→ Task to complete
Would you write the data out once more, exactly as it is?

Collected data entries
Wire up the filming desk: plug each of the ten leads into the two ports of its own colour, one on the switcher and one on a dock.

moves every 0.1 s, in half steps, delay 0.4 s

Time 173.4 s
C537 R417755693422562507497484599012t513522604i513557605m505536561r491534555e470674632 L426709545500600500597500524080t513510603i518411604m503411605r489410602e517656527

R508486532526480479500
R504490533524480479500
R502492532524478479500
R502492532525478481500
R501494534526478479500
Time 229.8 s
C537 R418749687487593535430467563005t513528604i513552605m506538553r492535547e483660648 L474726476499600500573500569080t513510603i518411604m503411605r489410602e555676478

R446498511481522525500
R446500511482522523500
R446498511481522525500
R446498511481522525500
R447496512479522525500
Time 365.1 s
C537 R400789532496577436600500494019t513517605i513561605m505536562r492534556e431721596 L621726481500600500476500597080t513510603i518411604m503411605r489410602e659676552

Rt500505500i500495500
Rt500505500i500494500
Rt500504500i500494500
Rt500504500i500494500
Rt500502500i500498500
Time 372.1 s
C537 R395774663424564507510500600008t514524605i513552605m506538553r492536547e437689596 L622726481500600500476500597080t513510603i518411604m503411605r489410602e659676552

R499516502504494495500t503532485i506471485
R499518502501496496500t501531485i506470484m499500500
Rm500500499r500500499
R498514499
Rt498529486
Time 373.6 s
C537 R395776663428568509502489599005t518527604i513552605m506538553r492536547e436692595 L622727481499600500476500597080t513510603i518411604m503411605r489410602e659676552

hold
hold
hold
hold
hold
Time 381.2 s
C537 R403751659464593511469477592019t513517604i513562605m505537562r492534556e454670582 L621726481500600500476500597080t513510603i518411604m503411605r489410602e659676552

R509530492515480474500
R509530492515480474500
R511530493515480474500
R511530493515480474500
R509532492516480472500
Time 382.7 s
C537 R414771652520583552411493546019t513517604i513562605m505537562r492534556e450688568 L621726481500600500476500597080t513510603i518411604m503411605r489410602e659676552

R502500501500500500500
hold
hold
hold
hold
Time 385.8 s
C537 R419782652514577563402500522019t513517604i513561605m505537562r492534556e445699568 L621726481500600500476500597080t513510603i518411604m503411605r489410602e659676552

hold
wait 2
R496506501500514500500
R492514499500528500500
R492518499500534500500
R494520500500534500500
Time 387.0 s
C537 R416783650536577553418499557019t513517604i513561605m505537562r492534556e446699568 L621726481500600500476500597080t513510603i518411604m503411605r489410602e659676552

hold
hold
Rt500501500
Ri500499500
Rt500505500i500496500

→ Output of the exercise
Wire up the filming desk: plug each of the ten leads into the two ports of its own colour, one on the switcher and one on a dock.

moves every 0.1 s, in half steps, delay 0.4 s

Time 173.4 s
C537 R417755693422562507497484599012t513522604i513557605m505536561r491534555e470674632 L426709545500600500597500524080t513510603i518411604m503411605r489410602e517656527

R508486532526480479500
R504490533524480479500
R502492532524478479500
R502492532525478481500
R501494534526478479500
Time 229.8 s
C537 R418749687487593535430467563005t513528604i513552605m506538553r492535547e483660648 L474726476499600500573500569080t513510603i518411604m503411605r489410602e555676478

R446498511481522525500
R446500511482522523500
R446498511481522525500
R446498511481522525500
R447496512479522525500
Time 365.1 s
C537 R400789532496577436600500494019t513517605i513561605m505536562r492534556e431721596 L621726481500600500476500597080t513510603i518411604m503411605r489410602e659676552

Rt500505500i500495500
Rt500505500i500494500
Rt500504500i500494500
Rt500504500i500494500
Rt500502500i500498500
Time 372.1 s
C537 R395774663424564507510500600008t514524605i513552605m506538553r492536547e437689596 L622726481500600500476500597080t513510603i518411604m503411605r489410602e659676552

R499516502504494495500t503532485i506471485
R499518502501496496500t501531485i506470484m499500500
Rm500500499r500500499
R498514499
Rt498529486
Time 373.6 s
C537 R395776663428568509502489599005t518527604i513552605m506538553r492536547e436692595 L622727481499600500476500597080t513510603i518411604m503411605r489410602e659676552

hold
hold
hold
hold
hold
Time 381.2 s
C537 R403751659464593511469477592019t513517604i513562605m505537562r492534556e454670582 L621726481500600500476500597080t513510603i518411604m503411605r489410602e659676552

R509530492515480474500
R509530492515480474500
R511530493515480474500
R511530493515480474500
R509532492516480472500
Time 382.7 s
C537 R414771652520583552411493546019t513517604i513562605m505537562r492534556e450688568 L621726481500600500476500597080t513510603i518411604m503411605r489410602e659676552

R502500501500500500500
hold
hold
hold
hold
Time 385.8 s
C537 R419782652514577563402500522019t513517604i513561605m505537562r492534556e445699568 L621726481500600500476500597080t513510603i518411604m503411605r489410602e659676552

hold
wait 2
R496506501500514500500
R492514499500528500500
R492518499500534500500
R494520500500534500500
Time 387.0 s
C537 R416783650536577553418499557019t513517604i513561605m505537562r492534556e446699568 L621726481500600500476500597080t513510603i518411604m503411605r489410602e659676552

hold
hold
Rt500501500
Ri500499500
Rt500505500i500496500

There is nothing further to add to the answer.